I am aware Japanese saws can't be hardened but as an occasional user I think I'll be fine.

Due to limited time to do woodworking, it's taken me ages to get to a stage where I can finally work on projects I've wanted to do for a while (building a bench took a few months!)

So spending more time trying to get a saw into working condition is a hugely unappealing idea, restoring hands planes was pita enough, and only did it because no cost effective quality alternative existed. Similarly for building a frame saw, it would be ideal but they only seem available as a kit.

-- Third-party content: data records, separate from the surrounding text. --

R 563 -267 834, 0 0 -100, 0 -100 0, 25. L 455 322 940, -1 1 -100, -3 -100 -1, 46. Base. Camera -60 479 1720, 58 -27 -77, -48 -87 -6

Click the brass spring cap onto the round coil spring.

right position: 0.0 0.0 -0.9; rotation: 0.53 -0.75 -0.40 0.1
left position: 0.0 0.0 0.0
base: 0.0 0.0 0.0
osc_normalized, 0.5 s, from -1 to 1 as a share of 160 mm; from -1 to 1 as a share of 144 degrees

I'll be sawing at angle and flipping the board so although the width is 250mm, I'll be sawing a subset of that amount in one stroke.

These are the largest pieces I'll be working on for the foreseeable future - they are left overs from an oak worktop I snagged from someone redoing their kitchen

You can sharpen disposable saw teeth, you just need to do it with a diamond feather style file and sharpen only part of the tooth. Eventually, you'll find the hard outer part of the tooth gone if you do it a few times, but you'll also probably damage the saw before then.

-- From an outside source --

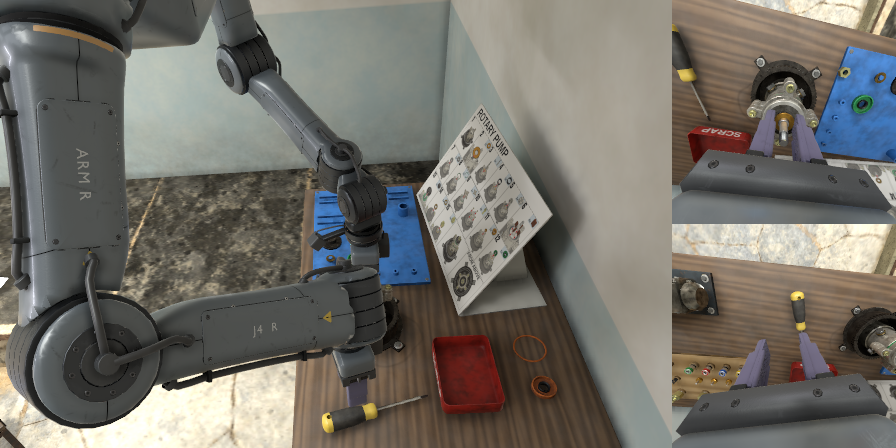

If you use a ryoba or kataba, you'll find that you have to bear on it in some woods, which may lead to problems.

I mistook your measurement when commenting earlier for reasons I can't imagine - 250mm being about 10 inches, I was thinking 4. It's going to be a tough slog. All I can recommend is that if you're going to have a go at it, cut the corners first with the teeth aligned to sever "up the straws" and not back into them, as in you're pulling the saw with the near corner facing you being long grain on the top and end grain facing you.

This is a job for a regular rip saw, and definitely not a hard point combo tooth - those would just rasp.
 
Does the fact that the op wants to resaw dry oak and not freshly cut timber makes no difference in the recommendations?

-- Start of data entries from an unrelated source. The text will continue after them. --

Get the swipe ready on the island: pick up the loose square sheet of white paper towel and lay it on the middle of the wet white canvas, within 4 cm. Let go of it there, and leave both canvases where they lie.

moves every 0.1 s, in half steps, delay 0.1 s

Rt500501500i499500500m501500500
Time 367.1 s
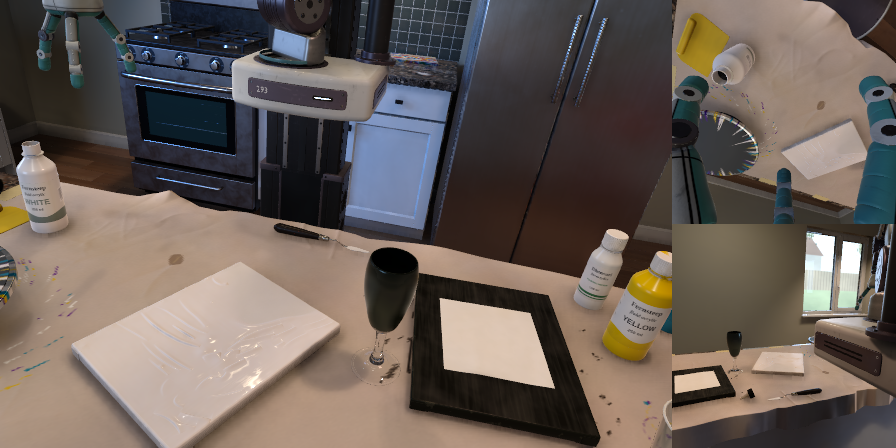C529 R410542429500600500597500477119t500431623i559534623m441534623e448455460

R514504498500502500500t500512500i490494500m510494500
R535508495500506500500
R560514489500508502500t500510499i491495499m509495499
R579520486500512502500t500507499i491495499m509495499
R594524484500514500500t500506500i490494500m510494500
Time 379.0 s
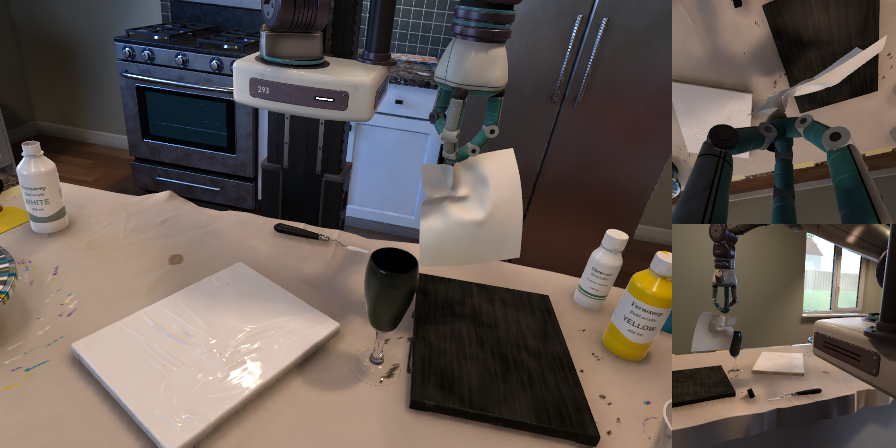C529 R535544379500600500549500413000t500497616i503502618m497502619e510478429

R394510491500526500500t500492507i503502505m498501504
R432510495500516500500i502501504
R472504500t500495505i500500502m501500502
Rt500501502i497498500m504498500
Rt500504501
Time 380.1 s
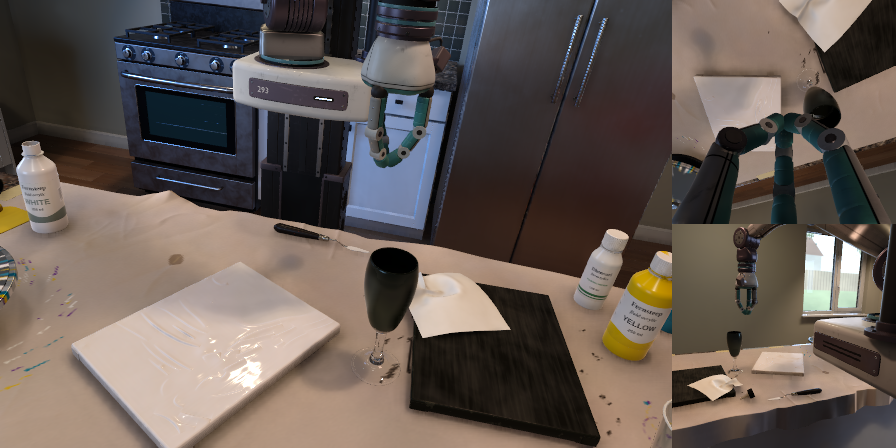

Yes, less aggressive teeth and less set for dry hardwoods.
 
I am reconsidering Japanese saws based on the comments here.

Is 4tpi too aggressive?
 
there are some japanese saws that CAN be sharpened, but they are a lot more expensive, I have one that's excellent made from blue paper steel that I got from niwaki.com, amazing ryobi saw, sharpening it however is extremely challenging and you need a special japanese saw file.
 
I am reconsidering Japanese saws based on the comments here.

Is 4tpi too aggressive?

in 10 inch wood, definitely not.

I have a western handsaw that's 2 3/8 teeth per inch and it's by no means too aggressive for wood that wide.
 
there are some japanese saws that CAN be sharpened, but they are a lot more expensive, I have one that's excellent made from blue paper steel that I got from niwaki.com, amazing ryobi saw, sharpening it however is extremely challenging and you need a special japanese saw file.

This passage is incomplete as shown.